Pejabat Uni Eropa: Xi Jinping Akui Ada Demonstrasi di China

Pejabat Uni Eropa: Xi Jinping Akui Ada Demonstrasi di China

Jakarta, CNN Indonesia

Presiden China Xi Jinping mengakui bahwa aksi protes mulai bermunculan belakangan ini di negaranya, imbas dari kebijakan ketat nol-Covid.

Xi curhat kepada Presiden Dewan Eropa Charles Michel yang berkunjung ke Beijing, China pada Kamis (1/12) lalu. Orang nomor satu di China itu mengatakan bahwa para pengunjuk rasa kebanyakan pelajar yang frustrasi dengan Covid-19 yang sudah berlangsung selama tiga tahun.

Pengakuan Xi itu disampaikan salah seorang pejabat Uni Eropa, yang disampaikan secara anonim. 

“Xi juga mengatakan Omicron kurang mematikan dibandingkan Delta, sehingga Pemerintah China merasa lebih terbuka untuk melonggarkan pembatasan Covid-19 lebih lanjut,” kata pejabat tersebut kepada CNN, Jumat (2/12).

Meski demikian, pejabat UE tersebut tidak dapat mengonfirmasi apakah Xi mengucapkan secara gamblang kata ‘protes’ dalam Bahasa Mandarin atau hanya mengatakan kata-kata untuk menggambarkan kerusuhan baru-baru ini di China.

Demonstrasi memprotes kebijakan lockdown Covid-19 yang terlampau ketat pecah di sejumlah kota besar di China sepanjang akhir November lalu. 

Para demonstran mulai terdengar meneriakkan slogan-slogan menuntut Xi mundur, suatu kondisi yang dianggap langka di Negeri Tirai Bambu. Gelombang demonstrasi yang terjadi belakangan ini belum pernah terjadi sebelumnya sejak gerakan pro-demokrasi Lapangan Tiananmen pada 1989.

Sejak Xi berkuasa pada 2012, Partai Komunis telah memperketat cengkeraman kepada semua aspek kehidupan di China. Mereka juga tak segan melakukan tindakan keras pada warga yang memprotes pemerintah, dan membangun sistem pengawasan negara berteknologi tinggi.

Usai protes warga China di berbagai wilayah, seperti Shanghai hingga Guangzhou, pemerintah pusat mengisyaratkan bakal melonggarkan kebijakan nol-Covid.

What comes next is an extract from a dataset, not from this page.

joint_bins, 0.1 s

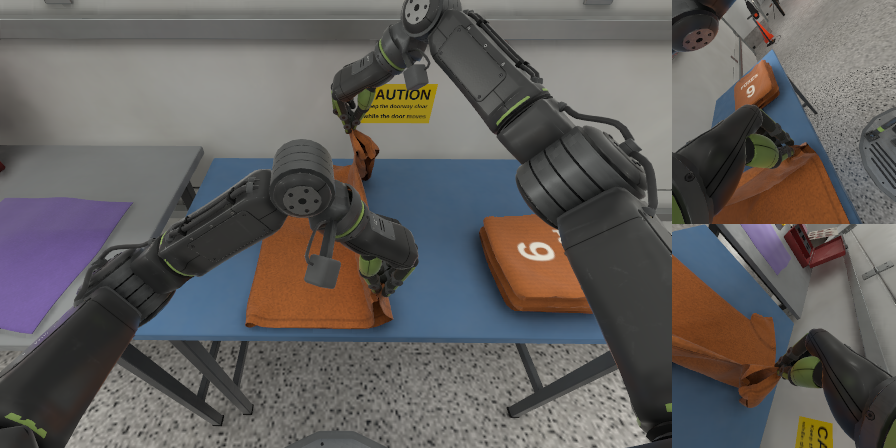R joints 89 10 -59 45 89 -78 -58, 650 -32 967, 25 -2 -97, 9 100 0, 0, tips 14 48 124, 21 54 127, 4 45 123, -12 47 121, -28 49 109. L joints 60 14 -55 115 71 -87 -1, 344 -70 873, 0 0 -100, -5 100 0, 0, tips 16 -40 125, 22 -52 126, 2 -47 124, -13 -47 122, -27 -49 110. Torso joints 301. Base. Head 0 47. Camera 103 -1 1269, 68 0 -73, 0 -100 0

Wakil Perdana Menteri China Sun Chunlan mengungkapkan varian Omicron melemah dan tingkat vaksinasi meningkat. Lebih lanjut, Sun mengatakan situasi baru ini membutuhkan rencana baru.

Dalam pernyataannya, Sun juga tidak menyebut soal nol-Covid. Ia hanya mengatakan strategi yang mengganggu ekonomi dan kehidupan sehari-hari, mungkin akan segera dilonggarkan.

Sejumlah kota di China melonggarkan pembatasan Covid-19 pada Jumat (2/12), termasuk Beijing. Pemerintah kota melonggarkan aturan seperti tes massal harian. Otoritas kesehatan Beijing juga meminta rumah sakit tak menolak merawat pasien tanpa tes PCR dengan hasil negatif.

Kota Chengdu juga menerapkan hal serupa. Pihak berwenang tak lagi mewajibkan hasil tes negatif Covid-19 untuk memasuki tempat umum atau naik transportasi publik. Warga Chengdu hanya perlu kode kesehatan hijau yang mengonfirmasi mereka tak bepergian ke area berisiko tinggi.

Ada juga Kota Urumqi, Provinsi Xinjiang yang melonggarkan aturan pembatasan Covid-19. Pihak berwenang setempat mengumumkan supermarket, hotel, restoran dan resor, akan dibuka secara bertahap. Urumqi merupakan salah satu kota yang mengalami penguncian wilayah paling lama di China.

Selain itu, Pemerintah China juga mengizinkan pasien yang terinfeksi virus corona menjalani karantina di rumah.